By Christopher M. Cauble, Principal
1. As a start-up, utility patents are not worth the investment.
While it is true that utility patents are expensive — costing up to $25,000 and about $10,000 on average — not having patent protection can end up costing your business a lot more. If you are willing to base your entire company around one or two ideas, but those ideas are not patented, then the backbone for your business is up for grabs. And because no good deed goes unpunished, that company might just invite you to court for infringing their patent.
From Shark Tank to angel investors to venture capital firms, a utility patent is still the premier credential that investors use to evaluate your technology. A utility patent application helps block competitors who are close on your heels and gives you something to trade with competitors who might be ahead of you. It further protects your business against defecting employees and contractors.
2. By the time my invention is granted patent protection, the invention will be obsolete.
It generally takes up to three years for a patent to issue, although average pendency of an application is down to about two years. Patent owners are granted some rights prior to issuance of a patent, however. The patent system requires utility patent applications to be publicly published 18 months after they are filed. If a patent is infringed during the time period between publication and issuance, the patent owner can sue the infringer for damages once it is actually issued. Upon issuance, anyone who infringes a patent claim is subject to infringement suits and litigation.
Additionally, while a patent application is pending, the applicant can and should mark the invention “patent pending.” Marking the invention “patent pending” does not give the applicant any additional legal rights (because patent protection does not begin until a patent issues), but marking has an important practical effect of deterring competitors.
3. I can wait until after I’ve launched my product and seen success in the marketplace to file for patent protection.
For more than five years now, the U.S. has been operating on a first-to-file patent system, where the first applicant is entitled to the patent even if he or she is not the first inventor. Any delay in filing can therefore result in the loss of rights. While risky, you can wait to file a patent application as long as you file less than one year from when you first disclosed the invention or put it on sale. Disclosure or sale of your product can prevent you from getting a patent later.
In short, an application must be filed within one year of the first public use, sale, or offer for sale of the invention, or any patent issuing on the application can be subject to an invalidity challenge. This one-year period allows the inventor to fine-tune the invention and perform some market testing before deciding whether to file a patent application. There is no room for negotiation once this one-year window closes.
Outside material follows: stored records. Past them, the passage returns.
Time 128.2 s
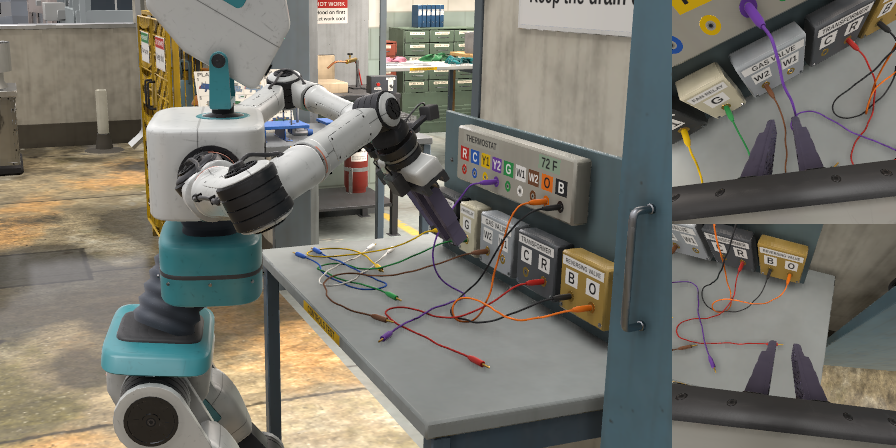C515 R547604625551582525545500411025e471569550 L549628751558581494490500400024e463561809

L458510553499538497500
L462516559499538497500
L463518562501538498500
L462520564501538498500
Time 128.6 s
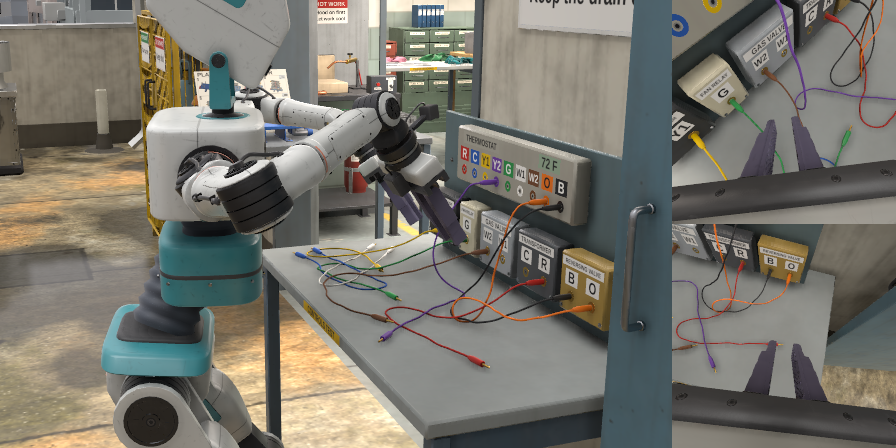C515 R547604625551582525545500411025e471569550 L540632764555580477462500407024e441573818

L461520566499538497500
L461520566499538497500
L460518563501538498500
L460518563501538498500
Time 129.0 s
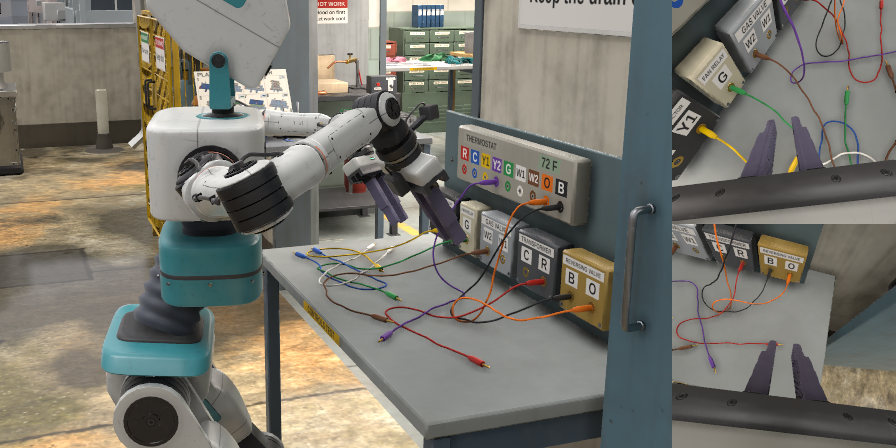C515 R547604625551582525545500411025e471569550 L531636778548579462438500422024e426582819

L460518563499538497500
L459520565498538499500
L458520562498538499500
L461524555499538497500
4. If I am first to market, I can generate enough good will to fend off larger competitors.
The internet is full of examples where this is not the case: browsers, search engines, PCs taking market share from Apple, Apple taking back market share from PCs, Myspace versus Facebook, Groupon, and more. Just because you have the first product on the market does not mean consumers will always want it.
Protecting your ideas with patents can create an enforceable barrier that makes it difficult for competitors to enter your space. Remember, the first to market is not always the eventual market leader – Hydrox cookies beat Oreos to market by four years, for example. Patents can help you keep the advantage gained by your head start.
5. My start-up owns whatever ideas are developed by my employees or contractors; they can’t use the ideas to compete with me.
At the intersection of IP and employment law in the U.S., it is generally presumed that the inventor, not the employer, owns inventions — even those relating to the business. There are exceptions: if the employee is specifically assigned the job of invention (which can be difficult to prove), or if there is a written agreement with the employee that specifies ownership.
Having a good employee agreement will help you protect your confidential information and own your company’s technology, preventing an ex-employee (or even a disgruntled founder) from starting a competing business using identical technology.